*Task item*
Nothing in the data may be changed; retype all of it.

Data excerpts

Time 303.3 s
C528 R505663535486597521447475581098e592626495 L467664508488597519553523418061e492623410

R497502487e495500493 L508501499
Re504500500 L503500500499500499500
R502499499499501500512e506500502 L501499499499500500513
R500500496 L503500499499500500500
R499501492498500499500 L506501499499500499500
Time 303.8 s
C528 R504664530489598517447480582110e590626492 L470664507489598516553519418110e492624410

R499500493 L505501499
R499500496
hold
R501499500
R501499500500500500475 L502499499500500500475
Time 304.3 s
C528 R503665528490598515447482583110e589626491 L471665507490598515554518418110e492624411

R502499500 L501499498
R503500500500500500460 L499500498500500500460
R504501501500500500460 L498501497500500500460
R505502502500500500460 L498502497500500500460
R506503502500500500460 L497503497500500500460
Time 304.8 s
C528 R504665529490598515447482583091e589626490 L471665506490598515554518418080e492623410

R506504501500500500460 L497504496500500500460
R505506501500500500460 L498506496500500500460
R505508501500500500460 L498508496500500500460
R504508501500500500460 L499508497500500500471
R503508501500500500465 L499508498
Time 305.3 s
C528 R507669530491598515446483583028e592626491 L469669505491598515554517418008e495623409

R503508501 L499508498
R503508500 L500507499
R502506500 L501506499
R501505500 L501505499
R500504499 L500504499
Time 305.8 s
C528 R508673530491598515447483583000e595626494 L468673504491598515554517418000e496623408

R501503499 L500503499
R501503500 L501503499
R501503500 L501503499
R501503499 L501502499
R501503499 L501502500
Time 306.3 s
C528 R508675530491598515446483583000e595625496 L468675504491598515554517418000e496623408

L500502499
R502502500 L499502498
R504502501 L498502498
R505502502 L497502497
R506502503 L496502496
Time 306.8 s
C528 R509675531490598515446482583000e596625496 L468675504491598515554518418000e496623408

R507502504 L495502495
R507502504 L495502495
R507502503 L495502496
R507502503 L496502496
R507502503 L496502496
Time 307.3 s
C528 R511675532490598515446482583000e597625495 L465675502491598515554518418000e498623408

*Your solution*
Time 303.3 s
C528 R505663535486597521447475581098e592626495 L467664508488597519553523418061e492623410

R497502487e495500493 L508501499
Re504500500 L503500500499500499500
R502499499499501500512e506500502 L501499499499500500513
R500500496 L503500499499500500500
R499501492498500499500 L506501499499500499500
Time 303.8 s
C528 R504664530489598517447480582110e590626492 L470664507489598516553519418110e492624410

R499500493 L505501499
R499500496
hold
R501499500
R501499500500500500475 L502499499500500500475
Time 304.3 s
C528 R503665528490598515447482583110e589626491 L471665507490598515554518418110e492624411

R502499500 L501499498
R503500500500500500460 L499500498500500500460
R504501501500500500460 L498501497500500500460
R505502502500500500460 L498502497500500500460
R506503502500500500460 L497503497500500500460
Time 304.8 s
C528 R504665529490598515447482583091e589626490 L471665506490598515554518418080e492623410

R506504501500500500460 L497504496500500500460
R505506501500500500460 L498506496500500500460
R505508501500500500460 L498508496500500500460
R504508501500500500460 L499508497500500500471
R503508501500500500465 L499508498
Time 305.3 s
C528 R507669530491598515446483583028e592626491 L469669505491598515554517418008e495623409

R503508501 L499508498
R503508500 L500507499
R502506500 L501506499
R501505500 L501505499
R500504499 L500504499
Time 305.8 s
C528 R508673530491598515447483583000e595626494 L468673504491598515554517418000e496623408

R501503499 L500503499
R501503500 L501503499
R501503500 L501503499
R501503499 L501502499
R501503499 L501502500
Time 306.3 s
C528 R508675530491598515446483583000e595625496 L468675504491598515554517418000e496623408

L500502499
R502502500 L499502498
R504502501 L498502498
R505502502 L497502497
R506502503 L496502496
Time 306.8 s
C528 R509675531490598515446482583000e596625496 L468675504491598515554518418000e496623408

R507502504 L495502495
R507502504 L495502495
R507502503 L495502496
R507502503 L496502496
R507502503 L496502496
Time 307.3 s
C528 R511675532490598515446482583000e597625495 L465675502491598515554518418000e498623408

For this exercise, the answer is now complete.